De Múnich a Cleveland pasando por Madrid

Cuando todavía no habiamos salido del estupor que ha producido la matanza terrorista de Niza, en un centro comercial de Múnich un joven alemán-iraní de 18 años ha matado a varios ciudadanos, herido a otras muchos y se ha dado a la fuga tras sembrar el terror en unas horas sobre las que el Gobierno alemán de Angela Merkel no dio en tiempo real la información de la que disponía, lo que ha provocado mayor confusión y miedo entre los habitantes de Múnich a los que se pidió que no salieran de sus casas.

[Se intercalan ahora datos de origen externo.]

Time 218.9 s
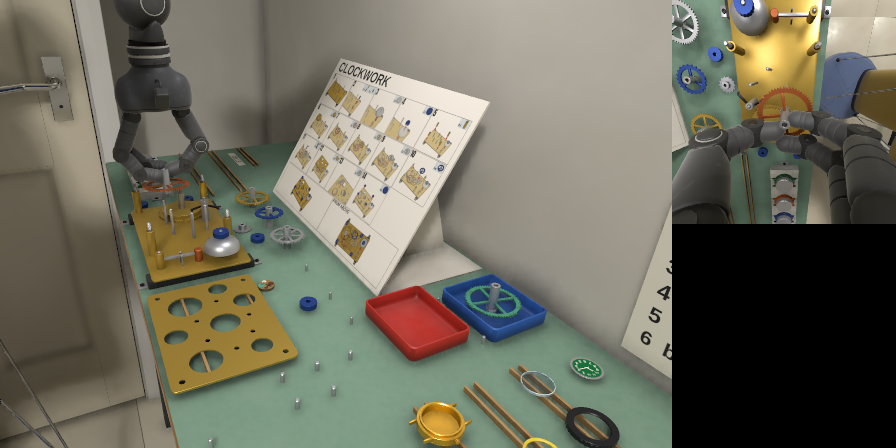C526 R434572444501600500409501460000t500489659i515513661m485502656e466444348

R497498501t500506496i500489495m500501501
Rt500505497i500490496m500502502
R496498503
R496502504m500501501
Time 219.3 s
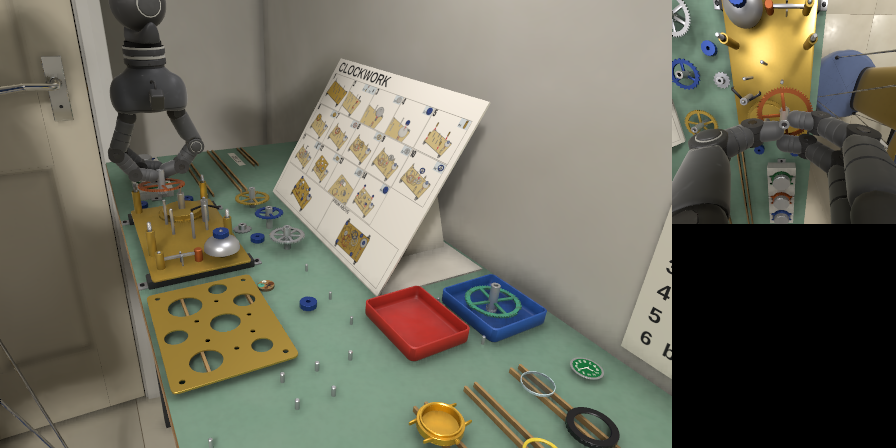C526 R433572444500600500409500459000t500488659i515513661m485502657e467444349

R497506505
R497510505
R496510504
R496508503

Cuando el atentado de Niza escribíamos en estas páginas: ‘nadie está a salvo’ de esta oleada de terror que emana de las guerras de Siria e Irak. Y lo de Múnich confirma la predicción. Entre otras cosas porque sigue en pie el Califato Islámico, una vez que los ‘aliados’ de los gobiernos de la zona -el llamado frente anti Daesh, o el frente de la OTAN- no echan pie a tierra y los ataques aéreos carecen de la eficacia necesaria para derrotar al Estado Islámico del terror. El mismo que los aliados dicen que tener acorralado, al tiempo que justifican los últimos atentados en la UE como los coletazos de un monstruo furioso y moribundo.

Y en estas estamos cuando en los Estados Unidos Donald Trump acaba de ser aclamado en la Convención del Partido Republicano que se ha celebrado en Cleveland como candidato a las elecciones presidenciales del próximo 8 de noviembre. Un Trump, millonario y disparatado, que se presenta como la voz del pueblo y un político de ‘ley y orden’ que piensa luchar contra las ‘élites’ -a las que él pertenece- en defensa de ‘la verdad’, que según Trump ocultan y manipulan los grandes medios de comunicación.

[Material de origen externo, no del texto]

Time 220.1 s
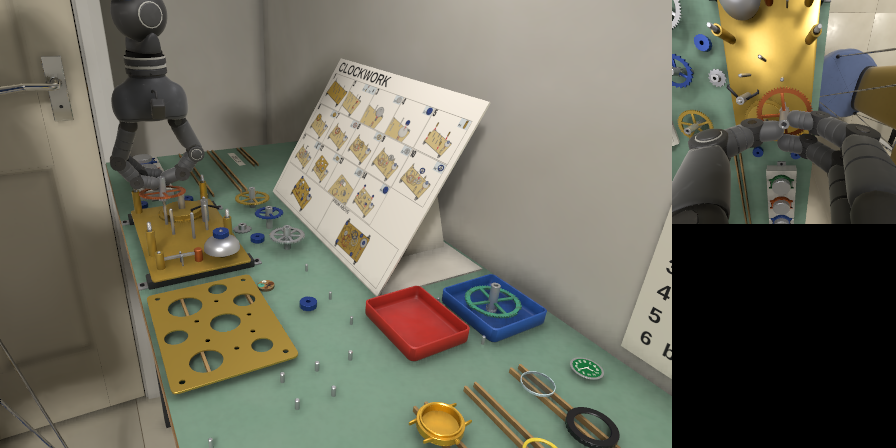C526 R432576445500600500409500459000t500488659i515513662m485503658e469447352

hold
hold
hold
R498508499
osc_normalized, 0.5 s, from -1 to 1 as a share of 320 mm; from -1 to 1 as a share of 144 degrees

El mismo Trump que dice eso de ‘primero América’ y luego lo demás y que advierte a los aliados de la OTAN que USA pagará menos y que no se meterá en guerras ajenas. Y que allá los aliados europeos con sus problemas, sin entender que esos aliados son los pilares del liderazgo que los Estados Unidos mantienen en el mundo sobre la base de su potencial económico y poderío militar.

Lo malo de Trump no es su demencial discurso político sino el riesgo de que salga elegido presidente por su capacidad de inundar, con sus disparates, todos los grandes canales de televisión a los que él critica, mientras que a su adversaria Hillary Clinton -a la que los seguidores de Trump quieren meter en la cárcel (sic)- le cuesta mucho aparecer en las portadas de los medios de comunicación.

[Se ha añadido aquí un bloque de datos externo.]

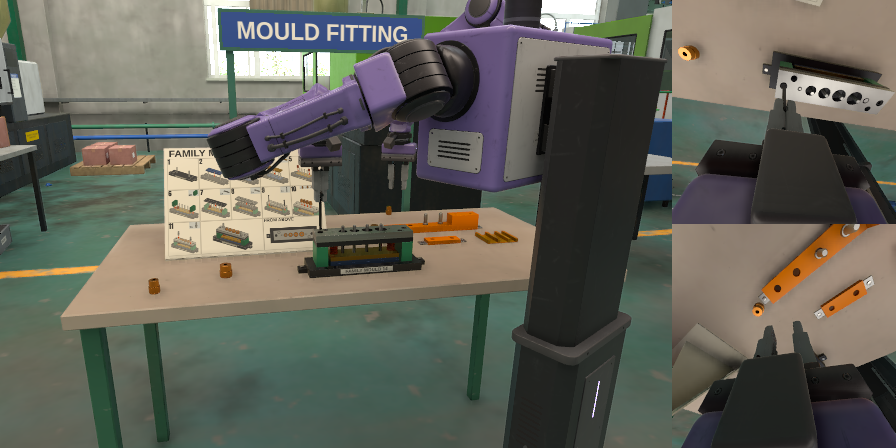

Trump es un problema añadido para la Unión Europea porque lo que ha ocurrido en Niza y sobre todo en Múnich pronto se va a relacionar con los problemas de la inmigración y de los refugiados que vienen de Siria. Y esta cuestión de la inmigración que tanto éxito ha tenido en el Brexit británico es uno de los temas preferidos de Trump, así como de la extrema derecha de la UE, que no cesa de crecer en Austria, Francia, Holanda y ahora en Alemania.

Al fondo de este inquietante panorama, del que tampoco podemos olvidar el golpe y el contra golpe de Turquía, los españoles parece que estamos de espectadores como si nada de esto tuviera que ver con nosotros lo que no es verdad. Y lo que es peor los españoles vamos camino de las vacaciones de verano, con un gobierno interino y sin que nuestros dirigentes políticos estén a la altura de las circunstancias externas e internas que nos rodean y nos afectan de manera especial.

De ahí la importancia de la ronda de consultas que el Rey Felipe VI abrirá el próximo martes para explorar el camino de la investidura de un presidente de Gobierno y de la formación de un Ejecutivo estable que pronto se ponga a trabajar. Pero que no se engañe esta clase política de salón, que ya ofreció un penoso espectáculo en la pasada y breve legislatura, porque a la vuelta del verano los ciudadanos de a pie reaccionarán de manera contundente y decisiva si, por la ausencia de los pactos de gobierno, vamos hacia unas terceras elecciones que nadie dice querer y que al día de hoy todos se dedican a propiciar. Y cuidado con el Califato, porque nadie está a salvo y volverá a atacar.